Based on our reviews, we are not aware of any material modifications that should
be made to the accompanying consolidated financial statements referred to above
for them to be in conformity with accounting principles generally accepted in
the United States.

We have previously audited, in accordance with auditing standards generally
accepted in the United States, the consolidated balance sheet of F.N.B.
Corporation and subsidiaries as of December 31, 2002, and the related
consolidated statements of income, shareholders' equity, and cash flows for the
year then ended (not presented herein) and in our report dated February 8, 2003,
we expressed an unqualified opinion on those consolidated financial statements.
In our opinion, the information set forth in the accompanying consolidated
balance sheet as of December 31, 2002, is fairly stated, in all material
respects, in relation to the consolidated balance sheet from which it has been
derived.

/s/ERNST & YOUNG LLP

Birmingham, Alabama
April 17, 2003

11



PART I

ITEM 2. MANAGEMENT'S DISCUSSION AND ANALYSIS OF FINANCIAL CONDITION
AND RESULTS OF OPERATIONS.

FINANCIAL INFORMATION SUMMARY

Net income was $23.3 million for the first three months of 2003
compared to a net loss of $8.9 million for the first three months of 2002.
Diluted earnings per share were $.50 for the first three months of 2003 compared
to a net loss of $.19 for the period ending March 31, 2002. Earnings for the
three months ended March 31, 2003 and 2002, were reduced by pre-tax merger
expenses of $1.0 million and $41.9 million, or $.01 and $.65 per diluted share
on an after tax basis, respectively. These per share amounts have been adjusted
for the 5 percent stock dividend declared on April 28, 2003, that is payable on
May 30, 2003 to shareholders of record on May 15, 2003.

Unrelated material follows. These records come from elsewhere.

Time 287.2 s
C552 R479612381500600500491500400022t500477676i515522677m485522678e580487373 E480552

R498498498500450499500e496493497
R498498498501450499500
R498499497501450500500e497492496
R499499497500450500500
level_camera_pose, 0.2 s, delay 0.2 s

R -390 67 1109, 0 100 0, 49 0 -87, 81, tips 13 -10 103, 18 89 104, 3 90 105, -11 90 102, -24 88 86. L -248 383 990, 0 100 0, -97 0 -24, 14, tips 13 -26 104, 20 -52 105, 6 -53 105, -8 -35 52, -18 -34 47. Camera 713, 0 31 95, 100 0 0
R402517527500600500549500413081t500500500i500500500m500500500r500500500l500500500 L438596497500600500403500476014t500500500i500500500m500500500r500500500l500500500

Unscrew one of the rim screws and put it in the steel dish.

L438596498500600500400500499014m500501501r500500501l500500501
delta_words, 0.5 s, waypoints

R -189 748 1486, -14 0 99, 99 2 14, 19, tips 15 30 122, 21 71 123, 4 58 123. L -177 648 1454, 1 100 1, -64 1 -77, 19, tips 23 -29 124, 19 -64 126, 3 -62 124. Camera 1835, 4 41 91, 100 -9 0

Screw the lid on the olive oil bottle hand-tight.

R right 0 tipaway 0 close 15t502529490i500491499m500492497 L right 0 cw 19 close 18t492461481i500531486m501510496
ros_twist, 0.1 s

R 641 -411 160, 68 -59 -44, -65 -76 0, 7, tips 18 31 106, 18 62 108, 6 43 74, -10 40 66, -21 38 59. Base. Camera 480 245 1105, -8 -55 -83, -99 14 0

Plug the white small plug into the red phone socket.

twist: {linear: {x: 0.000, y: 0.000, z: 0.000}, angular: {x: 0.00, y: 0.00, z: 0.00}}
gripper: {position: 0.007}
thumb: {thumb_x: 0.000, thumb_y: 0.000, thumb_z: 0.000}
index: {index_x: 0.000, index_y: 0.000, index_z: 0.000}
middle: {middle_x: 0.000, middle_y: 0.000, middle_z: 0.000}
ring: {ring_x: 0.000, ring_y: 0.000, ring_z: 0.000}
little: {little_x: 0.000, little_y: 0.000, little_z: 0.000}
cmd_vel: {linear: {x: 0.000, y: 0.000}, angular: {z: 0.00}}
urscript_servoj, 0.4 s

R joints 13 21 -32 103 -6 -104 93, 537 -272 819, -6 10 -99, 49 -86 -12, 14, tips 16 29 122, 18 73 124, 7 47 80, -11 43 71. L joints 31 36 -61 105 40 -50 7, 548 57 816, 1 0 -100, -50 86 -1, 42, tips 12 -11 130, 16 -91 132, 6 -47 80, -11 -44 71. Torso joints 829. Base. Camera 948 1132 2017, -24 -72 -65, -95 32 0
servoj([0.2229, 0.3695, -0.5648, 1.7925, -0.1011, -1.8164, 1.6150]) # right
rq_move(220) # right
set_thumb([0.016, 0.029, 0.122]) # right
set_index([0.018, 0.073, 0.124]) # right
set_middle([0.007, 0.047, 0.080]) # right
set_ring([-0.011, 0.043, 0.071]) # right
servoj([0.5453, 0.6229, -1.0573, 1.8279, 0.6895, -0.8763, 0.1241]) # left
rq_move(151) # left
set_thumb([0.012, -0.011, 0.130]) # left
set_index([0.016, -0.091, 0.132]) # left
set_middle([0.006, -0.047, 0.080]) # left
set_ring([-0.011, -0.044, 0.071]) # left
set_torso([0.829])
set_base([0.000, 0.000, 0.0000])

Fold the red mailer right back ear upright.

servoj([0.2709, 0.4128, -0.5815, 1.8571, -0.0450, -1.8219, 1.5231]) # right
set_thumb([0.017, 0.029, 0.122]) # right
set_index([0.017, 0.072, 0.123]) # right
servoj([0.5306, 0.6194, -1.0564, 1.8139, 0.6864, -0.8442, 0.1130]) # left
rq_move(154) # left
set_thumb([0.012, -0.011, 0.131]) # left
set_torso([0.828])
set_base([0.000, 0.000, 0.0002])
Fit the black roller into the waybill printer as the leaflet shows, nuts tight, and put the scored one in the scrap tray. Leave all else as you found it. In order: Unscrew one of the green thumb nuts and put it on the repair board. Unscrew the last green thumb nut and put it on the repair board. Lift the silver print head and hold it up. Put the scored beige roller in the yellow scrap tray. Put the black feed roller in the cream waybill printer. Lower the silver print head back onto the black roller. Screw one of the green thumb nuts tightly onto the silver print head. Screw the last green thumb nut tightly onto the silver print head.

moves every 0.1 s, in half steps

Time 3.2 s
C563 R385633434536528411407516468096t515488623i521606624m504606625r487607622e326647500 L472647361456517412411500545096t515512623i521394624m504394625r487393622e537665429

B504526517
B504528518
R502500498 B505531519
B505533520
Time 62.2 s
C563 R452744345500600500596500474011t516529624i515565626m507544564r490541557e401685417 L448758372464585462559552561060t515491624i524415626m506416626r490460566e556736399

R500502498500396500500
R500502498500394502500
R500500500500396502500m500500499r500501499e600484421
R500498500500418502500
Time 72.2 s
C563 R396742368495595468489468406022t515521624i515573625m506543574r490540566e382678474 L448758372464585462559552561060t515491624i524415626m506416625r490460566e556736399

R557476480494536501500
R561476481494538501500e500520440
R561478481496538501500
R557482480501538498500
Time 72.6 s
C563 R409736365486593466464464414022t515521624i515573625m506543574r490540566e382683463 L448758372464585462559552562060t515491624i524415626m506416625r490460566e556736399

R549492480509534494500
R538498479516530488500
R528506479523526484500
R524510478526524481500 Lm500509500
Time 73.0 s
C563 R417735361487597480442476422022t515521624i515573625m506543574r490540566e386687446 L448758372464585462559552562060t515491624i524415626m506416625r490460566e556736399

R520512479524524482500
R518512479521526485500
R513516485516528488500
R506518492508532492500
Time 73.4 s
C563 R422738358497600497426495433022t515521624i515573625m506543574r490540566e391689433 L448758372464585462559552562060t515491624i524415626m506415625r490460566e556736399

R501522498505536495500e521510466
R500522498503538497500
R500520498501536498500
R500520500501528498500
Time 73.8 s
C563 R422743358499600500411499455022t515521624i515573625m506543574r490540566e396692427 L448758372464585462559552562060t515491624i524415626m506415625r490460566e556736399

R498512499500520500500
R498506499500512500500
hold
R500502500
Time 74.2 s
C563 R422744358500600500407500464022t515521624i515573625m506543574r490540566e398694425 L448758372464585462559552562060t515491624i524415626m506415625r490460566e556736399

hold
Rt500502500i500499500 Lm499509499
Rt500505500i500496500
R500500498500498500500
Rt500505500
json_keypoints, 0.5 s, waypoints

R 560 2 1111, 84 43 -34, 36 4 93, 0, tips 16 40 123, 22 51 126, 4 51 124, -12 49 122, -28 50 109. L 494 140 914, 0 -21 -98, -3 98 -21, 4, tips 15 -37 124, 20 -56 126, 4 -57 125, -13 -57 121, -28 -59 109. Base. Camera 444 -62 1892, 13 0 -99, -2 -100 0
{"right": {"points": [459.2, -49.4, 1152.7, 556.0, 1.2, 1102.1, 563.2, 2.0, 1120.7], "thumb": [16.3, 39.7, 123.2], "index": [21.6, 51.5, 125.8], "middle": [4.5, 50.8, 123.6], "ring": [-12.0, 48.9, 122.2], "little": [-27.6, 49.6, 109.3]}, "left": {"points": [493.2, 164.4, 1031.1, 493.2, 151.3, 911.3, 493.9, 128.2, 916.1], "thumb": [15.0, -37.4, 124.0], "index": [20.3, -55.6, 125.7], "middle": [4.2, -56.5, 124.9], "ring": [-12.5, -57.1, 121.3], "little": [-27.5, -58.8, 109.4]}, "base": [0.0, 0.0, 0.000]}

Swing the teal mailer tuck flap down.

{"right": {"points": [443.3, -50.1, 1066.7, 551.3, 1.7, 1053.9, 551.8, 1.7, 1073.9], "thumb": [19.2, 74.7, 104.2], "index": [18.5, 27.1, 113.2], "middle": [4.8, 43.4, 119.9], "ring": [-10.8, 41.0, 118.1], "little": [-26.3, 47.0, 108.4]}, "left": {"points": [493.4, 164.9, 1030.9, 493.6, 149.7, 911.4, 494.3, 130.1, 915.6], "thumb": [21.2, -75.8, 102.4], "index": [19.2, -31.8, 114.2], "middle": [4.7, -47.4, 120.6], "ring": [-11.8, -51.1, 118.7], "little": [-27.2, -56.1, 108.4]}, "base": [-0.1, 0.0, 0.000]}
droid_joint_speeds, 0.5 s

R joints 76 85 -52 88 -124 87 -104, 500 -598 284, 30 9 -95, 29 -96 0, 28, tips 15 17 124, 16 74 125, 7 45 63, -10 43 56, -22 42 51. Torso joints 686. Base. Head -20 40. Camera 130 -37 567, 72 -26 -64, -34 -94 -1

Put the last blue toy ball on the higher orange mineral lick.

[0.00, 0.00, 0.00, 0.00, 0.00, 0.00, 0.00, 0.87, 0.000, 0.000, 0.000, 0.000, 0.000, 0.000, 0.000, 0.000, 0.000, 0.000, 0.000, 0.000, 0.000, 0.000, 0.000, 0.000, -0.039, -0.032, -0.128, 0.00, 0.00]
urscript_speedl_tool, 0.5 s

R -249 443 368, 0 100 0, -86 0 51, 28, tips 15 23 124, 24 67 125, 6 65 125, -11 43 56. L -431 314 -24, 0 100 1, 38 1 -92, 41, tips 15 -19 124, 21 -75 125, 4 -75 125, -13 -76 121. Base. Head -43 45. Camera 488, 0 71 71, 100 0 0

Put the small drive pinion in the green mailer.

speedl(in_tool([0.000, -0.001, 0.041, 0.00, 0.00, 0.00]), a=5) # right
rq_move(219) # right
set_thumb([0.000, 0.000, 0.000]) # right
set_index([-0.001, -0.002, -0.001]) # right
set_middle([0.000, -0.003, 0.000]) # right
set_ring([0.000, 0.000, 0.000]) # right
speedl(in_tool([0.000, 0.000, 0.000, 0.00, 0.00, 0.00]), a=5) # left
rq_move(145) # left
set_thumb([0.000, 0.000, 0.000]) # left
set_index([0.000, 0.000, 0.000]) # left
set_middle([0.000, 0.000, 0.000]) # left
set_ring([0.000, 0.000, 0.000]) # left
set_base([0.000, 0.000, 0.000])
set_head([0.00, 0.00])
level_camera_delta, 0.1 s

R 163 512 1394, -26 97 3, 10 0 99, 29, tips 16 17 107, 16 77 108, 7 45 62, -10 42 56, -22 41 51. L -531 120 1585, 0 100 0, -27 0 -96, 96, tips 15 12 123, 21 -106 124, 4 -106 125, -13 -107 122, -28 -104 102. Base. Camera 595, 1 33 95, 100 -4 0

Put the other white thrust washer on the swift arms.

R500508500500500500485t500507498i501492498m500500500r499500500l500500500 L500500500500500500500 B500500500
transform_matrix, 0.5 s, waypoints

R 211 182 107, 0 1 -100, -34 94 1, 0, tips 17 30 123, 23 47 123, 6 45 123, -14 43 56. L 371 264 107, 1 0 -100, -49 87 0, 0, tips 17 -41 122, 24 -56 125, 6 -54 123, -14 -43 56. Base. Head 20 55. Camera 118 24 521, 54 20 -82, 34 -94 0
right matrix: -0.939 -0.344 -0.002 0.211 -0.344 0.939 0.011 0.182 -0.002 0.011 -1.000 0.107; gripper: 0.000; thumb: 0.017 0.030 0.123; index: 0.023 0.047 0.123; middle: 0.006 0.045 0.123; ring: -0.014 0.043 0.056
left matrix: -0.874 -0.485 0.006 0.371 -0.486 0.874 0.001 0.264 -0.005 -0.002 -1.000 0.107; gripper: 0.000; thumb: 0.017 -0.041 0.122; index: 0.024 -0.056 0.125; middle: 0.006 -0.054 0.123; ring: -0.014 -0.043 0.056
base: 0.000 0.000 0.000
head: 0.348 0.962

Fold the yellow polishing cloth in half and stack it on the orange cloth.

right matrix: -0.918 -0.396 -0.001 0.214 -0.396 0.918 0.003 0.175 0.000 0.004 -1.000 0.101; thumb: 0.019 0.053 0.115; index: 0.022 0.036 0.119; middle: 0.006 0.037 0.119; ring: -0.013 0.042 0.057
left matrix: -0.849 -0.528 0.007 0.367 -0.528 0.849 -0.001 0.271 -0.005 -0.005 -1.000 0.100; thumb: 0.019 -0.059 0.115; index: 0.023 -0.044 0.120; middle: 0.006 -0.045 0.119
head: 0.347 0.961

HIGHLIGHTS FOR THE FIRST THREE MONTHS OF 2003 INCLUDE:

- NET INCOME OF $23.3 MILLION OR $.50 PER DILUTED SHARE.

- A RETURN ON AVERAGE ASSETS OF 1.33% AND A RETURN ON AVERAGE
EQUITY OF 15.6%.

- AN INCREASE OF 5.5% OR $1.3 MILLION IN FEE INCOME, WHICH
CONSISTS OF SERVICE CHARGES, INSURANCE PREMIUMS, COMMISSIONS
AND TRUST REVENUES.

- A 7.3% INCREASE IN AVERAGE NET INTEREST EARNING ASSETS AND AN
INCREASE IN THE NET INTEREST MARGIN TO 4.70% COMPARED TO 4.68%
FOR THE THREE MONTHS ENDED MARCH 31, 2003.

- CONTINUED STRONG ASSET QUALITY AS NON-PERFORMING ASSETS AS A
PERCENTAGE OF TOTAL ASSETS WAS .45%.

- COMPLETION OF THE ACQUISITION OF CHARTER BANKING CORP.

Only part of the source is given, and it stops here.